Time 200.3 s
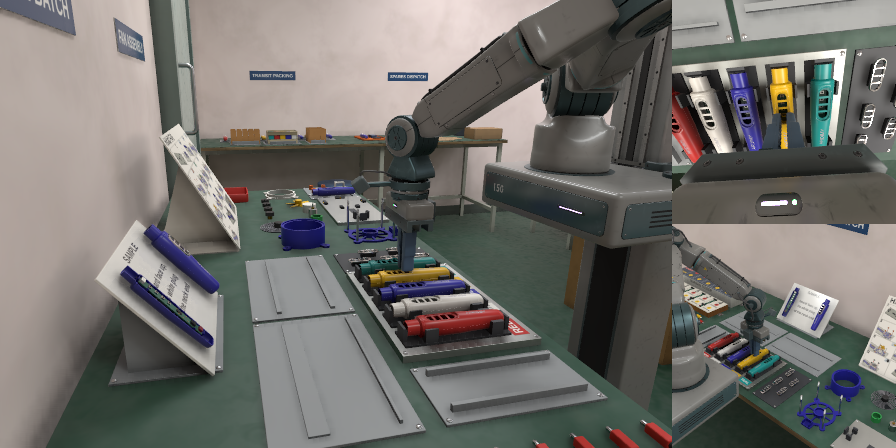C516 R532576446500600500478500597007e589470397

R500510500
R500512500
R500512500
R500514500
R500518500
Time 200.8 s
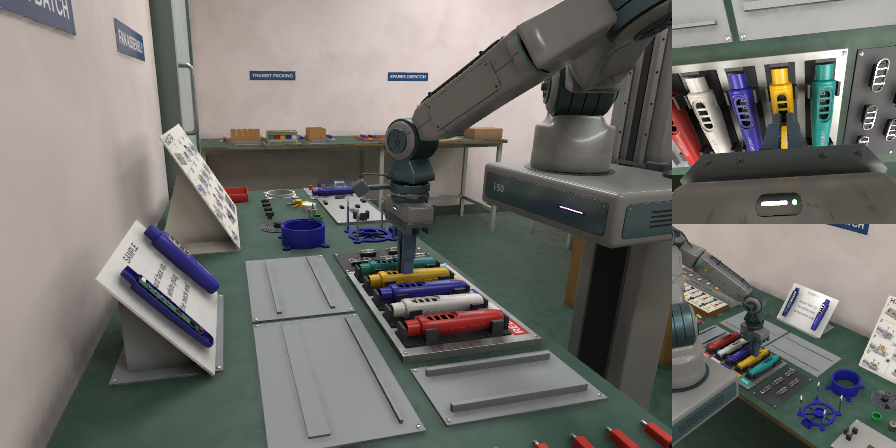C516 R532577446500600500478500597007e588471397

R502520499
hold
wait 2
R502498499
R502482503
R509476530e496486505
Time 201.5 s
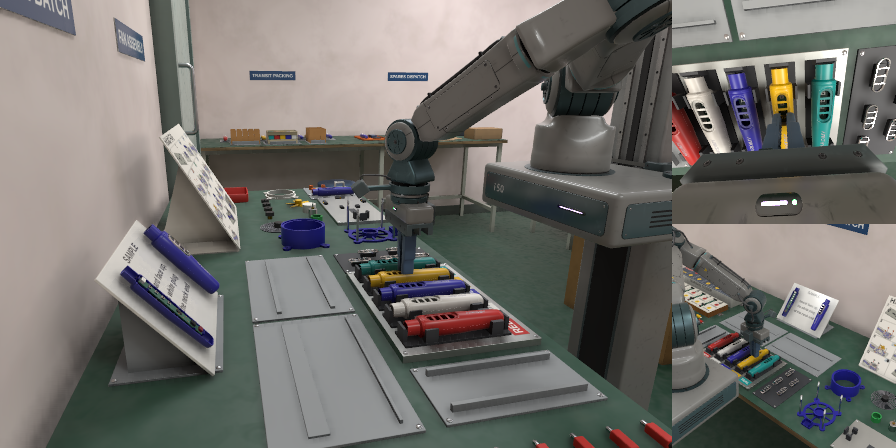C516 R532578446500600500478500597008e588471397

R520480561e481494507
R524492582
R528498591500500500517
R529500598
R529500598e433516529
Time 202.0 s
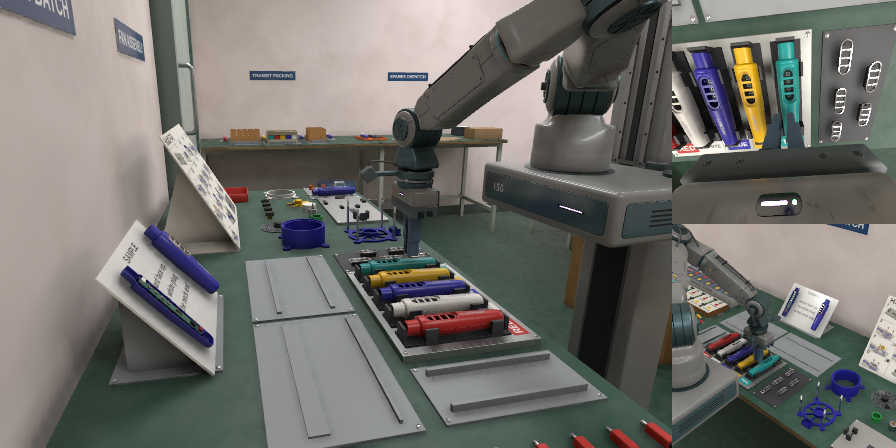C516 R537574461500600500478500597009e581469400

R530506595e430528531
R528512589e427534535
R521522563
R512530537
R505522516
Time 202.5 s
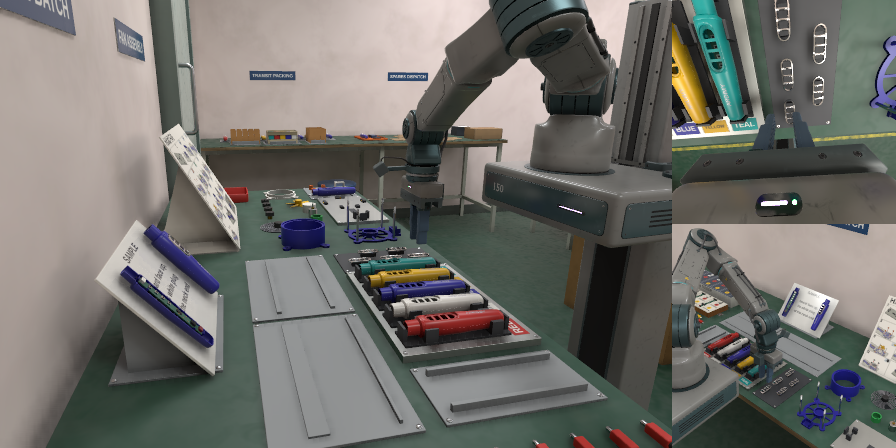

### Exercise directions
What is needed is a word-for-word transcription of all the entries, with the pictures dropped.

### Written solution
Time 200.3 s
C516 R532576446500600500478500597007e589470397

R500510500
R500512500
R500512500
R500514500
R500518500
Time 200.8 s
C516 R532577446500600500478500597007e588471397

R502520499
hold
wait 2
R502498499
R502482503
R509476530e496486505
Time 201.5 s
C516 R532578446500600500478500597008e588471397

R520480561e481494507
R524492582
R528498591500500500517
R529500598
R529500598e433516529
Time 202.0 s
C516 R537574461500600500478500597009e581469400

R530506595e430528531
R528512589e427534535
R521522563
R512530537
R505522516
Time 202.5 s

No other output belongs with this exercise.